Ensuite, la publication de logs en elle même n'est pas dérangeante, la seule chose que je trouve important et de l'annoncer sur le site que les logs sont publié. Et sa ça fait partie des mentions légales ;)

Ce n'est pas comme cela que je comprend la loi : l'IP n'est pas juridiquement classée comme une donnée d'identification nominative, et n'est donc pas pas soumise à un encadrement spécifique pour les particuliers et associations.

[Damien Clauzel]

ce qui est simple c'est d'anonymiser le log, après t'en fait ce que tu veux…

Se n'est pas si simple que cela, car il faut auparavant répondre aux questions suivantes :

• supposément, qu'est-ce qui oblige à anonymer les logs d'un serveur web ?
• supposément, qu'est-ce qui interdit de publier les logs, anonymés ou non, d'un serveur web ?
• un particulier ou une association mettant en ligne un site web non-participatif (c'est à dire que les visiteurs ne peuvent pas contribuer à son contenu) sont-ils des « hébergeurs » au sens de la loi ?
• quels sont les critères qui permettent de qualifier une donnée comme étant nominative ou qui permette de réaliser l'identification d'une personne ?

[marou]

Ce n'est pas comme cela que je comprend la loi : l'IP n'est pas juridiquement classée comme une donnée d'identification nominative, et n'est donc pas pas soumise à un encadrement spécifique pour les particuliers et associations.

Constitue une donnée à caractère personnel toute information relative à une personne physique identifiée ou qui peut être identifiée, directement ou indirectement, par référence à un numéro d'identification ou à un ou plusieurs éléments qui lui sont propres. Pour déterminer si une personne est identifiable, il convient de considérer l'ensemble des moyens en vue de permettre son identification dont dispose ou auxquels peut avoir accès le responsable du traitement ou toute autre personne.

Source: Loi n°78-17 du 6 janvier 1978 relative à l'informatique, aux fichiers et aux libertés

Pour rappel, à partir de quel numéro d'identification la HADOPI obtient-elle le nom et les coordonnées du titulaire de l'accès à Internet qu'elle avertit puis sanctionnera (ou pas) pour défaut de sécurisation ?

Il y a eu des jugements où l'adresse IP n'était pas considérée comme identifiant l'auteur de partage de fichier.

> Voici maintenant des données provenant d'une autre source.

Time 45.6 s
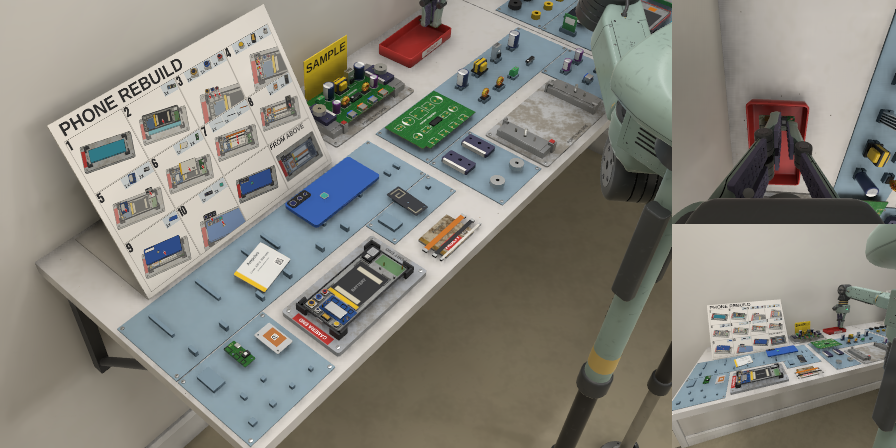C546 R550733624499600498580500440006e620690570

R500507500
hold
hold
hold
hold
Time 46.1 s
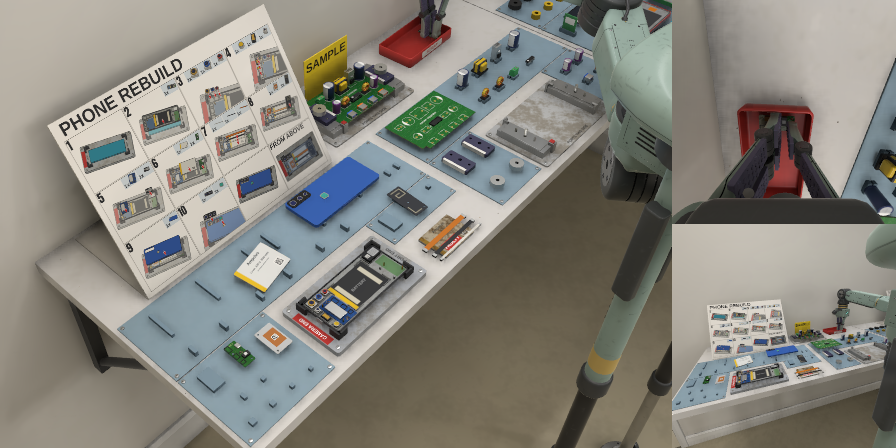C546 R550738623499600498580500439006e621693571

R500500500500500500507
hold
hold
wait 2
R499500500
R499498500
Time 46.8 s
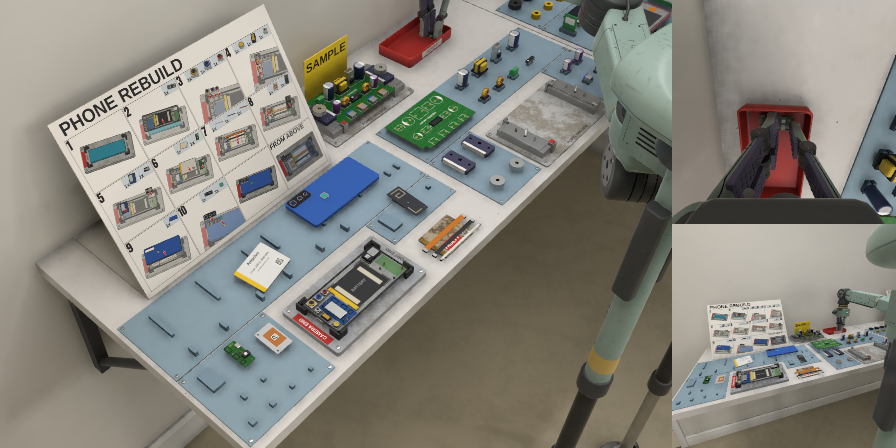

Mais c'est tout simplement parce que (comme tu l'expliques je crois) l'adresse IP ne permet pas d'identifier celui qui utilise l'accès à Internet : est-ce le titulaire de l'accès, le membre de la famille, un ami, un voisin...? Alors qu'elle est bien attribuée à une seule personne, le titulaire de l'accès à Internet.

[Damien Clauzel]

Pour rappel, à partir de quel numéro d'identification la HADOPI obtient-elle le nom et les coordonnées du titulaire de l'accès à Internet qu'elle avertit puis sanctionnera (ou pas) pour défaut de sécurisation ?

Et c'est justement ce que conteste les informaticiens et le PP, n'est-ce pas ? que l'HADOPI flashent des IP qui désignent (et n'identifient pas) des imprimantes, des sorties de VPN, des nœuds TOR...

Je constate aussi que la loi ne désigne pas explicitement l'adresse IP comme étant un « numéro d'identification », et la justice n'arrive pas à décider non plus. D'où le flou sur la question.